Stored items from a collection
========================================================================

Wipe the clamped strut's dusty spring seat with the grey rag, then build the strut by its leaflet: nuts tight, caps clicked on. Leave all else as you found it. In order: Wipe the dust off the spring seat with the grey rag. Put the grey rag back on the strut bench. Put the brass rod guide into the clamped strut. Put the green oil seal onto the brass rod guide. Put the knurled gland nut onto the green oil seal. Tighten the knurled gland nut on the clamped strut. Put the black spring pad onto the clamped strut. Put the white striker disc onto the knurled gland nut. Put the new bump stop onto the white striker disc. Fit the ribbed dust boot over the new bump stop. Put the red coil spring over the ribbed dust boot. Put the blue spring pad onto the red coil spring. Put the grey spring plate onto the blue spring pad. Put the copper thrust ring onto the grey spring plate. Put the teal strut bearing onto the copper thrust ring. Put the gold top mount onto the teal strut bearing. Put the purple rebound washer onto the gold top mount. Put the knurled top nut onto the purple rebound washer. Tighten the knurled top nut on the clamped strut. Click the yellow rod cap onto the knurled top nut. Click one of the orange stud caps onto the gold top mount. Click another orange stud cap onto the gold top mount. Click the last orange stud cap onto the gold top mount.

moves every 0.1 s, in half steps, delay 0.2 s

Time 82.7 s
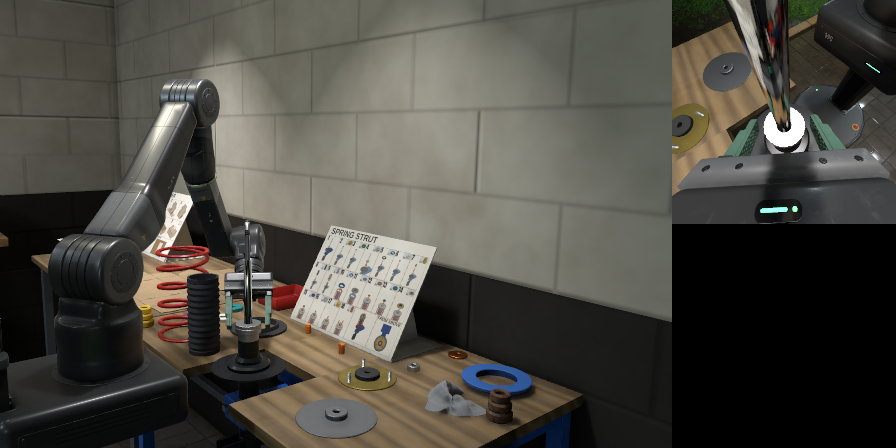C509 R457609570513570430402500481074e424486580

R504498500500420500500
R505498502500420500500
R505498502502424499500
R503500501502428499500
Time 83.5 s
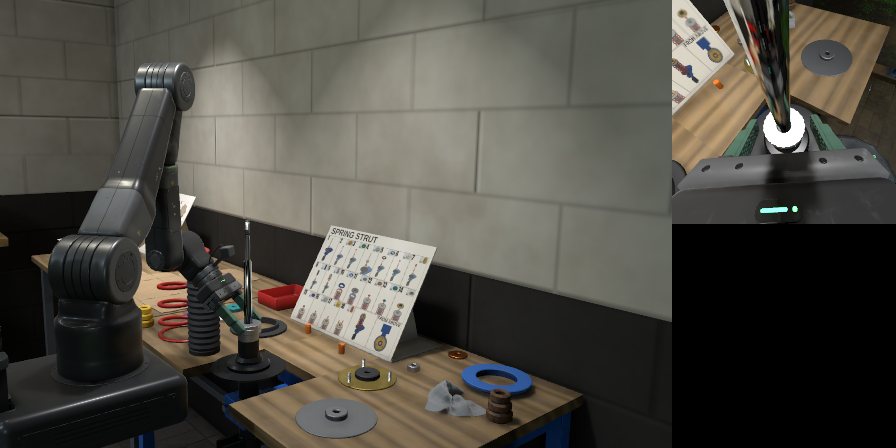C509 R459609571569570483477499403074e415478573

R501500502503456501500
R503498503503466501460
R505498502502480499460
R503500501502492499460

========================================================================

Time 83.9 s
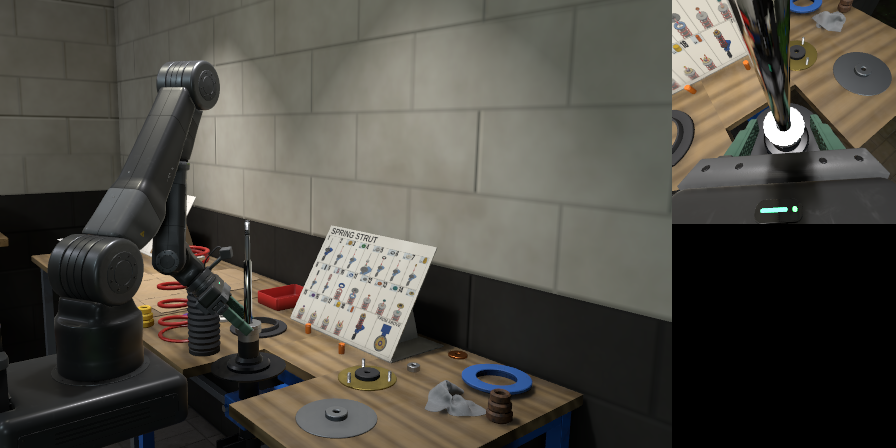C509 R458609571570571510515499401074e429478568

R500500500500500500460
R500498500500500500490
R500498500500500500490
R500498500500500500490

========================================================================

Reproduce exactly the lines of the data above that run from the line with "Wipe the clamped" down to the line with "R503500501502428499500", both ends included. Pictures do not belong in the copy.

Wipe the clamped strut's dusty spring seat with the grey rag, then build the strut by its leaflet: nuts tight, caps clicked on. Leave all else as you found it. In order: Wipe the dust off the spring seat with the grey rag. Put the grey rag back on the strut bench. Put the brass rod guide into the clamped strut. Put the green oil seal onto the brass rod guide. Put the knurled gland nut onto the green oil seal. Tighten the knurled gland nut on the clamped strut. Put the black spring pad onto the clamped strut. Put the white striker disc onto the knurled gland nut. Put the new bump stop onto the white striker disc. Fit the ribbed dust boot over the new bump stop. Put the red coil spring over the ribbed dust boot. Put the blue spring pad onto the red coil spring. Put the grey spring plate onto the blue spring pad. Put the copper thrust ring onto the grey spring plate. Put the teal strut bearing onto the copper thrust ring. Put the gold top mount onto the teal strut bearing. Put the purple rebound washer onto the gold top mount. Put the knurled top nut onto the purple rebound washer. Tighten the knurled top nut on the clamped strut. Click the yellow rod cap onto the knurled top nut. Click one of the orange stud caps onto the gold top mount. Click another orange stud cap onto the gold top mount. Click the last orange stud cap onto the gold top mount.

moves every 0.1 s, in half steps, delay 0.2 s

Time 82.7 s
C509 R457609570513570430402500481074e424486580

R504498500500420500500
R505498502500420500500
R505498502502424499500
R503500501502428499500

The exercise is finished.